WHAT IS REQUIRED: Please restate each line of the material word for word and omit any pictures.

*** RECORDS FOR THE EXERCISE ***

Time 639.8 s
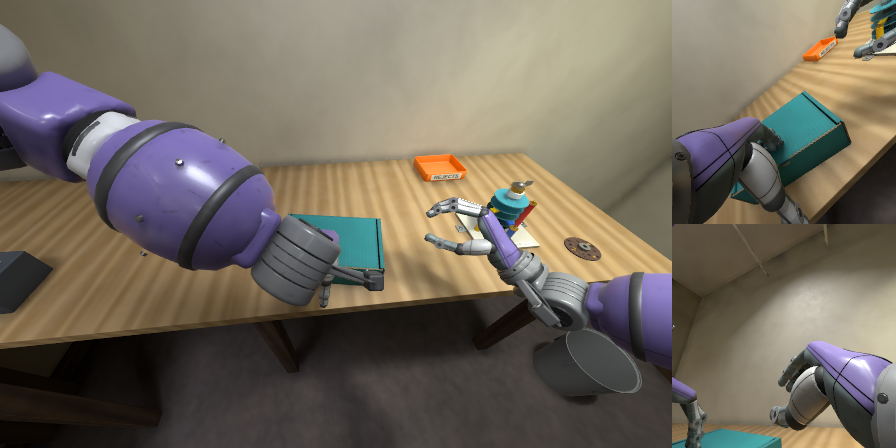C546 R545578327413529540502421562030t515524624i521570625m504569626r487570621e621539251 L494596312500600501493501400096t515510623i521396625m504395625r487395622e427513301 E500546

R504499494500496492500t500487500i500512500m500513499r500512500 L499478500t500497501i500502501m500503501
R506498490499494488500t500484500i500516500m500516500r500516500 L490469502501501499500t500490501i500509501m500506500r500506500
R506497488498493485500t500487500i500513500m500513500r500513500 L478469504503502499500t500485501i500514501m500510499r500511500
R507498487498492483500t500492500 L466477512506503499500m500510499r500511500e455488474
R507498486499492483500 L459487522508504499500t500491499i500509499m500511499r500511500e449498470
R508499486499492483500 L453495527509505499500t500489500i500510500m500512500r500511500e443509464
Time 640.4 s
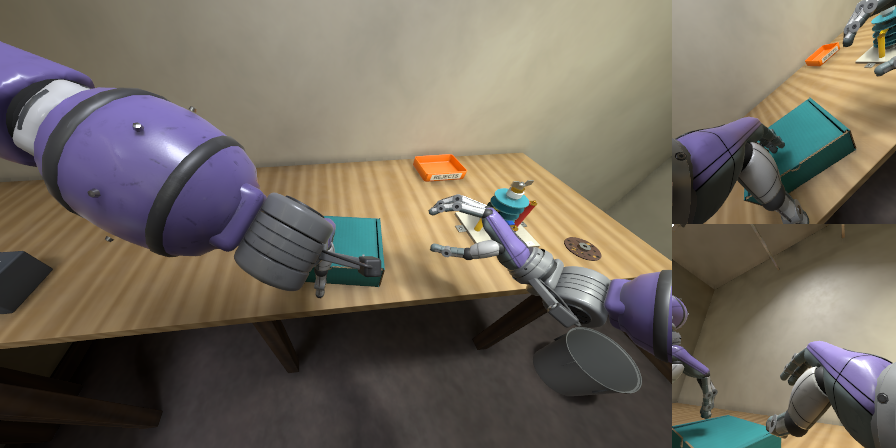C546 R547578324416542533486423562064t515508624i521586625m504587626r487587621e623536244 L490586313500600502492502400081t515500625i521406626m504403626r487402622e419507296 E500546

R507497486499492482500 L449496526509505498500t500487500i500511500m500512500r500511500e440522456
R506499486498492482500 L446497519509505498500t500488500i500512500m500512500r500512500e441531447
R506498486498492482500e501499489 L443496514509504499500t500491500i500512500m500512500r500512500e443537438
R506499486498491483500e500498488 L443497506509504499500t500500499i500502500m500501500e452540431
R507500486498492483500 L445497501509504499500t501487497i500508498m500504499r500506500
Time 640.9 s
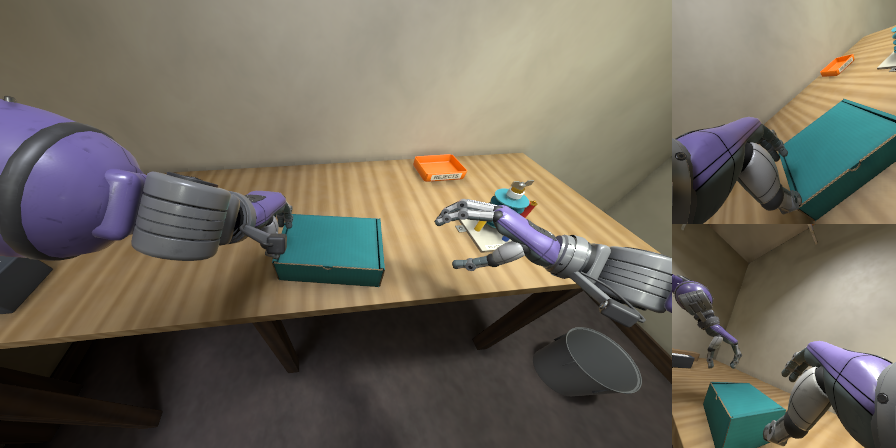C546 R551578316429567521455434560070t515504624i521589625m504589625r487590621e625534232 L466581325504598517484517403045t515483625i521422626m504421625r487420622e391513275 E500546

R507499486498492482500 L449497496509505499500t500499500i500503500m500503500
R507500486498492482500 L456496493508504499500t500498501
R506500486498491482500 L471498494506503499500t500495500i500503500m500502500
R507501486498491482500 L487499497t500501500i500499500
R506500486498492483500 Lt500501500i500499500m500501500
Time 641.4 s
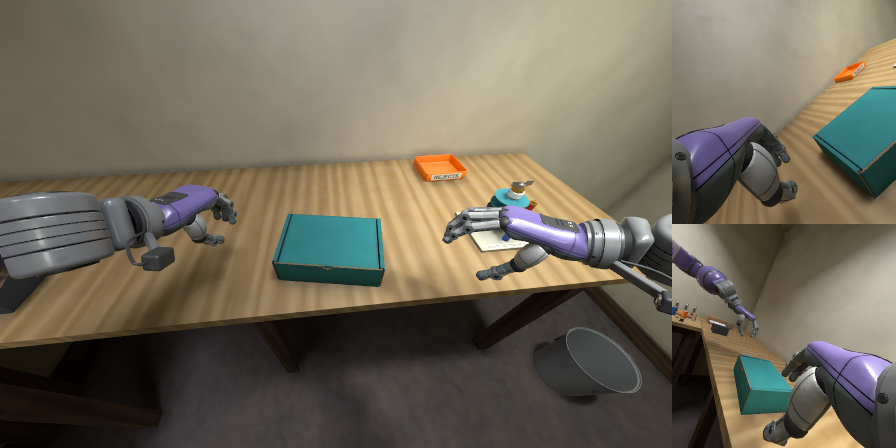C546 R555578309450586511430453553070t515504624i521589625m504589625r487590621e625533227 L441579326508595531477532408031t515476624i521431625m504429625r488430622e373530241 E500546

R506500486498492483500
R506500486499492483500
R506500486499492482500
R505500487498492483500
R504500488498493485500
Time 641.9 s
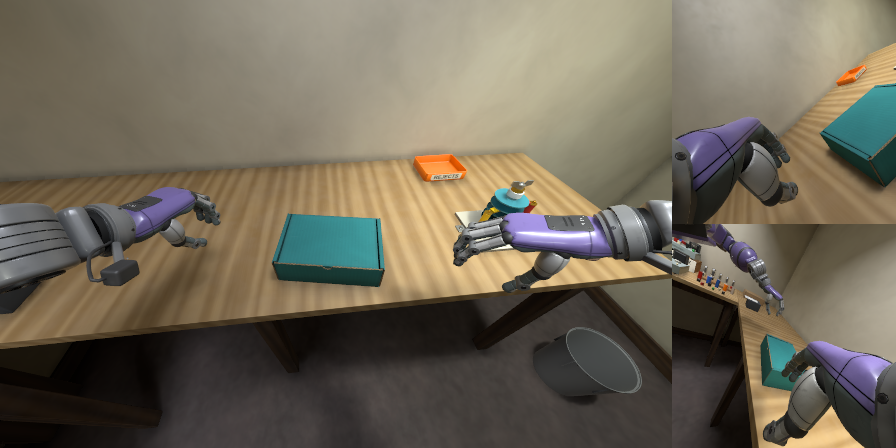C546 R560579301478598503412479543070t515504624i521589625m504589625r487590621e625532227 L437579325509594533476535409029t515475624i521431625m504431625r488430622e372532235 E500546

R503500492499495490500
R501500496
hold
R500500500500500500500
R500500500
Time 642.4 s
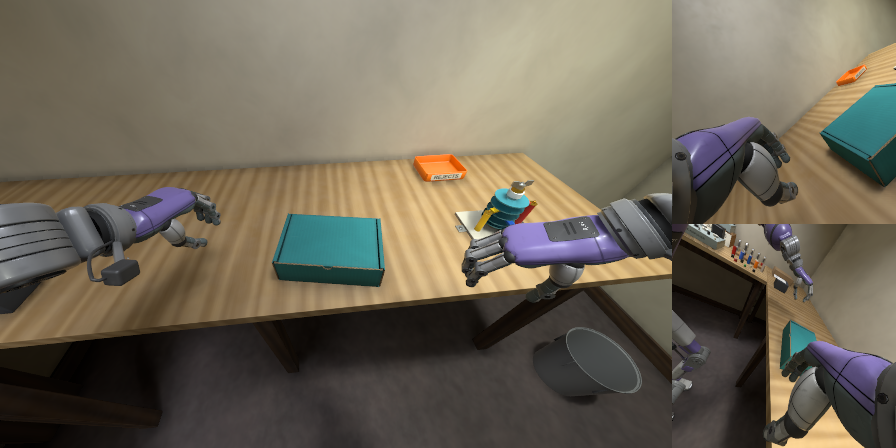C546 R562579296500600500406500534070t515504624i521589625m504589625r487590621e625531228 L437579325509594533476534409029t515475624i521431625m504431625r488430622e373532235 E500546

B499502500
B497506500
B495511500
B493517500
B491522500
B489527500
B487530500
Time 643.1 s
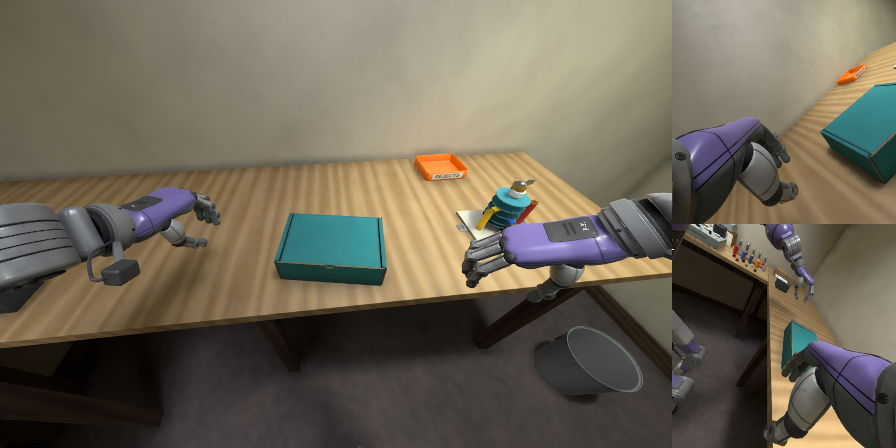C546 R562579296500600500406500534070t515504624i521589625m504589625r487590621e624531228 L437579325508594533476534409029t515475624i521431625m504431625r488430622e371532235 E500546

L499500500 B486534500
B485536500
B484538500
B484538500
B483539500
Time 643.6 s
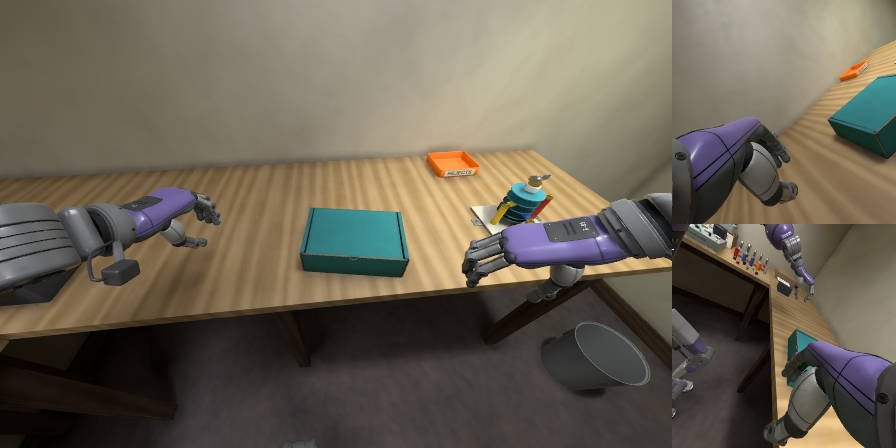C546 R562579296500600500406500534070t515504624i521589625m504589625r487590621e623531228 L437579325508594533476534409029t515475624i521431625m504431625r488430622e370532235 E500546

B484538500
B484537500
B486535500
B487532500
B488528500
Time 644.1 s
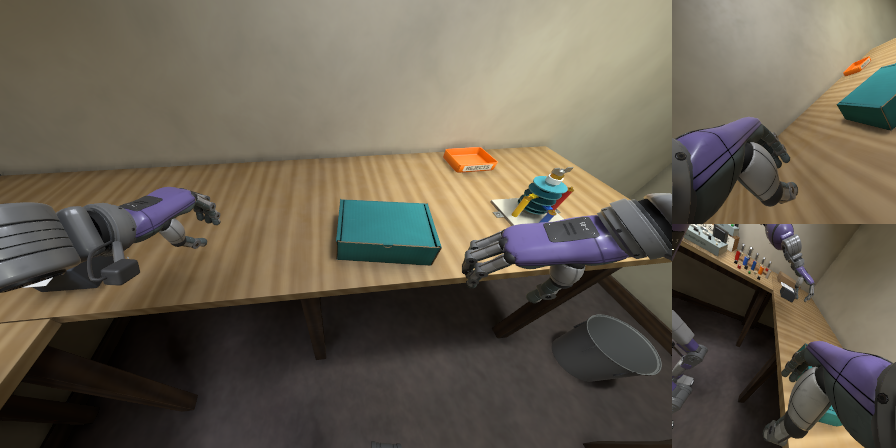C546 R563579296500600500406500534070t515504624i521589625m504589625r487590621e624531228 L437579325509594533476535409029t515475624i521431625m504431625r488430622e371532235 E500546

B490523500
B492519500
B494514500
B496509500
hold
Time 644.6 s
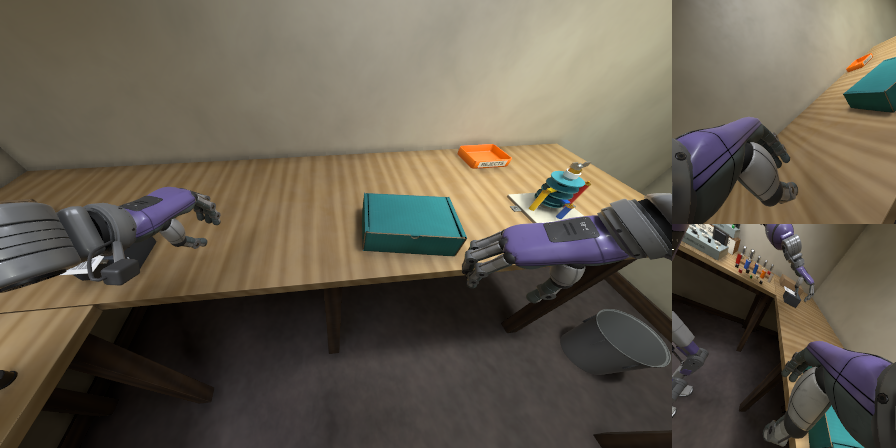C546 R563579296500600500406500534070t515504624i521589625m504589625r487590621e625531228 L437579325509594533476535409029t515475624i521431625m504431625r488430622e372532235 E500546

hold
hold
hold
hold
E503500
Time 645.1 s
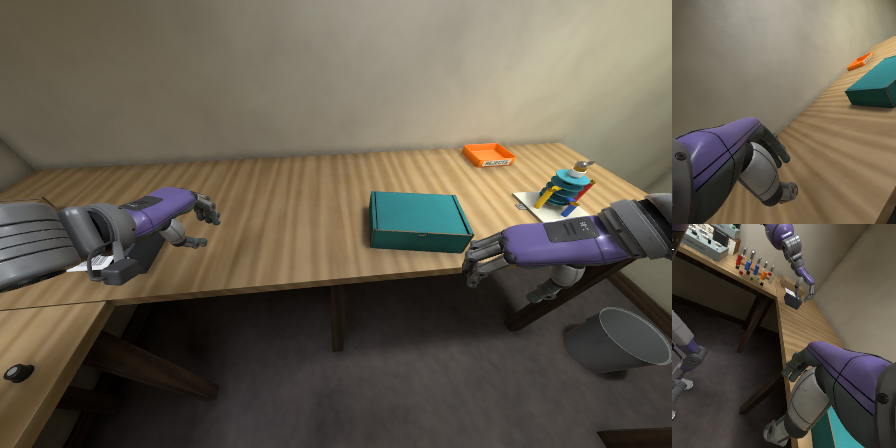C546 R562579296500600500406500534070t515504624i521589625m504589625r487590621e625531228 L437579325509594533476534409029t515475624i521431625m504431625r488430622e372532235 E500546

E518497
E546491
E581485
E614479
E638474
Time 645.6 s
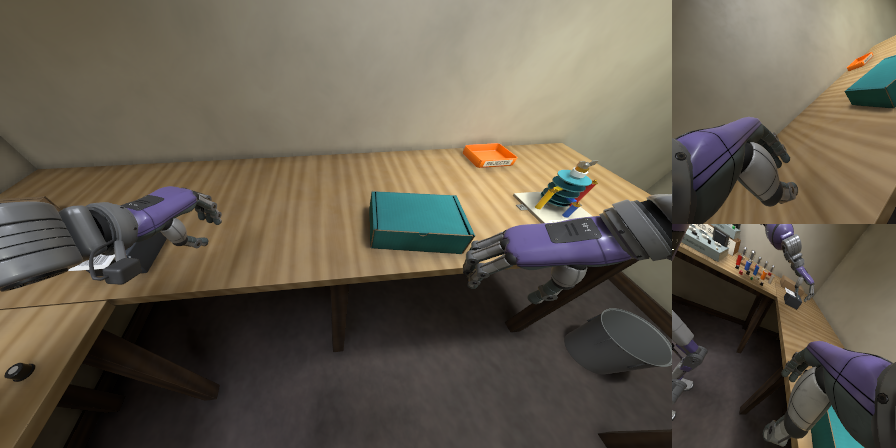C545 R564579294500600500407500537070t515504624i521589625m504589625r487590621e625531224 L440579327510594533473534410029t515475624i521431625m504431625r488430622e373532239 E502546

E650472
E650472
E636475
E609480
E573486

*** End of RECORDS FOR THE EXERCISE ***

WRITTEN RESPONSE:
Time 639.8 s
C546 R545578327413529540502421562030t515524624i521570625m504569626r487570621e621539251 L494596312500600501493501400096t515510623i521396625m504395625r487395622e427513301 E500546

R504499494500496492500t500487500i500512500m500513499r500512500 L499478500t500497501i500502501m500503501
R506498490499494488500t500484500i500516500m500516500r500516500 L490469502501501499500t500490501i500509501m500506500r500506500
R506497488498493485500t500487500i500513500m500513500r500513500 L478469504503502499500t500485501i500514501m500510499r500511500
R507498487498492483500t500492500 L466477512506503499500m500510499r500511500e455488474
R507498486499492483500 L459487522508504499500t500491499i500509499m500511499r500511500e449498470
R508499486499492483500 L453495527509505499500t500489500i500510500m500512500r500511500e443509464
Time 640.4 s
C546 R547578324416542533486423562064t515508624i521586625m504587626r487587621e623536244 L490586313500600502492502400081t515500625i521406626m504403626r487402622e419507296 E500546

R507497486499492482500 L449496526509505498500t500487500i500511500m500512500r500511500e440522456
R506499486498492482500 L446497519509505498500t500488500i500512500m500512500r500512500e441531447
R506498486498492482500e501499489 L443496514509504499500t500491500i500512500m500512500r500512500e443537438
R506499486498491483500e500498488 L443497506509504499500t500500499i500502500m500501500e452540431
R507500486498492483500 L445497501509504499500t501487497i500508498m500504499r500506500
Time 640.9 s
C546 R551578316429567521455434560070t515504624i521589625m504589625r487590621e625534232 L466581325504598517484517403045t515483625i521422626m504421625r487420622e391513275 E500546

R507499486498492482500 L449497496509505499500t500499500i500503500m500503500
R507500486498492482500 L456496493508504499500t500498501
R506500486498491482500 L471498494506503499500t500495500i500503500m500502500
R507501486498491482500 L487499497t500501500i500499500
R506500486498492483500 Lt500501500i500499500m500501500
Time 641.4 s
C546 R555578309450586511430453553070t515504624i521589625m504589625r487590621e625533227 L441579326508595531477532408031t515476624i521431625m504429625r488430622e373530241 E500546

R506500486498492483500
R506500486499492483500
R506500486499492482500
R505500487498492483500
R504500488498493485500
Time 641.9 s
C546 R560579301478598503412479543070t515504624i521589625m504589625r487590621e625532227 L437579325509594533476535409029t515475624i521431625m504431625r488430622e372532235 E500546

R503500492499495490500
R501500496
hold
R500500500500500500500
R500500500
Time 642.4 s
C546 R562579296500600500406500534070t515504624i521589625m504589625r487590621e625531228 L437579325509594533476534409029t515475624i521431625m504431625r488430622e373532235 E500546

B499502500
B497506500
B495511500
B493517500
B491522500
B489527500
B487530500
Time 643.1 s
C546 R562579296500600500406500534070t515504624i521589625m504589625r487590621e624531228 L437579325508594533476534409029t515475624i521431625m504431625r488430622e371532235 E500546

L499500500 B486534500
B485536500
B484538500
B484538500
B483539500
Time 643.6 s
C546 R562579296500600500406500534070t515504624i521589625m504589625r487590621e623531228 L437579325508594533476534409029t515475624i521431625m504431625r488430622e370532235 E500546

B484538500
B484537500
B486535500
B487532500
B488528500
Time 644.1 s
C546 R563579296500600500406500534070t515504624i521589625m504589625r487590621e624531228 L437579325509594533476535409029t515475624i521431625m504431625r488430622e371532235 E500546

B490523500
B492519500
B494514500
B496509500
hold
Time 644.6 s
C546 R563579296500600500406500534070t515504624i521589625m504589625r487590621e625531228 L437579325509594533476535409029t515475624i521431625m504431625r488430622e372532235 E500546

hold
hold
hold
hold
E503500
Time 645.1 s
C546 R562579296500600500406500534070t515504624i521589625m504589625r487590621e625531228 L437579325509594533476534409029t515475624i521431625m504431625r488430622e372532235 E500546

E518497
E546491
E581485
E614479
E638474
Time 645.6 s
C545 R564579294500600500407500537070t515504624i521589625m504589625r487590621e625531224 L440579327510594533473534410029t515475624i521431625m504431625r488430622e373532239 E502546

E650472
E650472
E636475
E609480
E573486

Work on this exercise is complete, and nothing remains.